Avant même sa victoire sur cette première New York – Vendée (Les Sables d’Olonne), il ne faisait guère de doute que Jérémie Beyou fait déjà partie des grands skippers solitaires français. Ses trois victoires sur la Solitaire du Figaro en 2005, 2011 et 2014, sur des Figaro Bénéteau monotypes, comme ses deux titres de champion de France de course au large, étaient déjà des gages évidents de son potentiel de régatier. S’il a tardé à s’imposer en IMOCA, c’est que la concurrence est rude dans la classe reine de la course au large en monocoque, mais aussi parce que la poisse qui l’a poursuivi a parfois été plus persistante que le brouillard au-dessus de New York.

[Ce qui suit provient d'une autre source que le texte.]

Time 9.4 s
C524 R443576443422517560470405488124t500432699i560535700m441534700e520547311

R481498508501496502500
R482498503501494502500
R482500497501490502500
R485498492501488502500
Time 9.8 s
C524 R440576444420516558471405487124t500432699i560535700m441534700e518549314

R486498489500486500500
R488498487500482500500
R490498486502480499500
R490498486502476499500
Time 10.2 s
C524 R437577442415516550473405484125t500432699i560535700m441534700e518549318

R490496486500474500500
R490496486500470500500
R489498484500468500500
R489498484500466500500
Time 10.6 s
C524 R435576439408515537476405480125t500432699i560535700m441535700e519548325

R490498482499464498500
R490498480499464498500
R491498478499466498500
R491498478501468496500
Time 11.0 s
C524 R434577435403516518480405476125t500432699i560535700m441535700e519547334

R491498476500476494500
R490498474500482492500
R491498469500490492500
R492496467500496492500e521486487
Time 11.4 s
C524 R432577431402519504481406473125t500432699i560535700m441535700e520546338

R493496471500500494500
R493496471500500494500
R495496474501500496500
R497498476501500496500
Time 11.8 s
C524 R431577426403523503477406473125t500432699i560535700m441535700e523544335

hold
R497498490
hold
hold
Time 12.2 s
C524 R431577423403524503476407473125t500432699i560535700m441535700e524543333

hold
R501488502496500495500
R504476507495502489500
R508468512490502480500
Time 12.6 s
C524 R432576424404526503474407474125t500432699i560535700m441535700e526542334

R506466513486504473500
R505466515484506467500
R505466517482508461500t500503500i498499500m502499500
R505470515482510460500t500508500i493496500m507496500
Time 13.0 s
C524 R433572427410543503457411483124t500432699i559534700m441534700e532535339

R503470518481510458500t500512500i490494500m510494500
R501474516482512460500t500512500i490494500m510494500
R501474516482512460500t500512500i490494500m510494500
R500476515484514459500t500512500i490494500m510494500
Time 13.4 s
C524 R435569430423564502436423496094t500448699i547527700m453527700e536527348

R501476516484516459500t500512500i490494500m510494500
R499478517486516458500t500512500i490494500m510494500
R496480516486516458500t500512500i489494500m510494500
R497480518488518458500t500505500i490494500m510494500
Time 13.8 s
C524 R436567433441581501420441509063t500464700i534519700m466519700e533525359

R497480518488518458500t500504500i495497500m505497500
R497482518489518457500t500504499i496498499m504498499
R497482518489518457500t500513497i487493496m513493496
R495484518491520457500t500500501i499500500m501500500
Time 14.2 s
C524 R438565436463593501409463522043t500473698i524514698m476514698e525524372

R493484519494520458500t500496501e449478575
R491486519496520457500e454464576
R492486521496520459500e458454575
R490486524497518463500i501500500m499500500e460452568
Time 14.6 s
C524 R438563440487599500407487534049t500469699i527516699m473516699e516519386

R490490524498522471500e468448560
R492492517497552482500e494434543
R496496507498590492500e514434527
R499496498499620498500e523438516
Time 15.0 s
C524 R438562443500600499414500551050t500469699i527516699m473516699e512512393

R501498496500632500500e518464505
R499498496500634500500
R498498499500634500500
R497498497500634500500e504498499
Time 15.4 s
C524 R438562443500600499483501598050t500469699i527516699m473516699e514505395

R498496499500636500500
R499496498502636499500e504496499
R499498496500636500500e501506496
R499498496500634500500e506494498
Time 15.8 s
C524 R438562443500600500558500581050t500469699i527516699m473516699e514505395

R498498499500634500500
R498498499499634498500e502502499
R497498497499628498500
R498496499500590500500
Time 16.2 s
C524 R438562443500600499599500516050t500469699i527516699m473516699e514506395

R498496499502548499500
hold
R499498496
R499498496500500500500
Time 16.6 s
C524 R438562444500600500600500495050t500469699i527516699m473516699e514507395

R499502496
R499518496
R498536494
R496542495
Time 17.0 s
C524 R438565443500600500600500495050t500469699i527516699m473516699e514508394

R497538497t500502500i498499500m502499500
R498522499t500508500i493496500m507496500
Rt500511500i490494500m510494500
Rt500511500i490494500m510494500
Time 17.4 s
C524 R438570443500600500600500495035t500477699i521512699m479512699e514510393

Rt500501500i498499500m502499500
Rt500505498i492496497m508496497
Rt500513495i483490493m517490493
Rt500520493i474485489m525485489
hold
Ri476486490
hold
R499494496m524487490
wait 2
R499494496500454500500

Jérémie Beyou a porté comme un poids ses deux abandons dans les Vendée Globe sur lesquels il s’est aligné. En 2008-2009, il est victime d’un démâtage au large du Brésil et, en 2012-2013, c’est le vérin de quille de l’ancien Foncia – sur lequel Michel Desjoyeaux avait gagné la précédente édition – qui rend l’âme au large du Cap-Vert.
Il y avait eu, auparavant, un abandon pour raisons personnelles sur la Route du Rhum 2006 (sous les couleurs de Delta Dore), mais aussi une deuxième place sur la Route du Rhum 2014 où il avait pris la deuxième place de la catégorie IMOCA, derrière un certain François Gabart… En double, Jérémie Beyou connaît autant d’heures de gloire que de moments de frustration : une victoire, en 2011, sur le Virbac-Paprec 3 de Jean-Pierre Dick et une troisième place avec Christopher Pratt en 2013 sous les couleurs de Maître CoQ ; un abandon, en 2015, sur casse matérielle avec Philippe Legros.

Sa victoire, ce mercredi 8 juin sur la New York – Vendée, ne doit pas tout, loin de là, à la vague d’avaries qu’a connue la flotte le lendemain du départ. Certes, le demi-tour à Newport des IMOCA60 à foils endommagés (StMichel-Virbac, Banque-Populaire VIII – tout frais vainqueur de The Transat Bakerly – et Safran), mais aussi le demi-tour pour les mêmes raisons de Quéguiner – Leucémie Espoir, et l’arrêt aux Açores de PRB, ont éclairci le champ de jeu. Mais Jérémie Beyou aura maîtrisé les « foilers » de Sébastien Josse (Edmond de Rothschild) et d’Alex Thomson (Hugo Boss), réputés pour être deux des bateaux au plus fort potentiel de vitesse de la flotte IMOCA60.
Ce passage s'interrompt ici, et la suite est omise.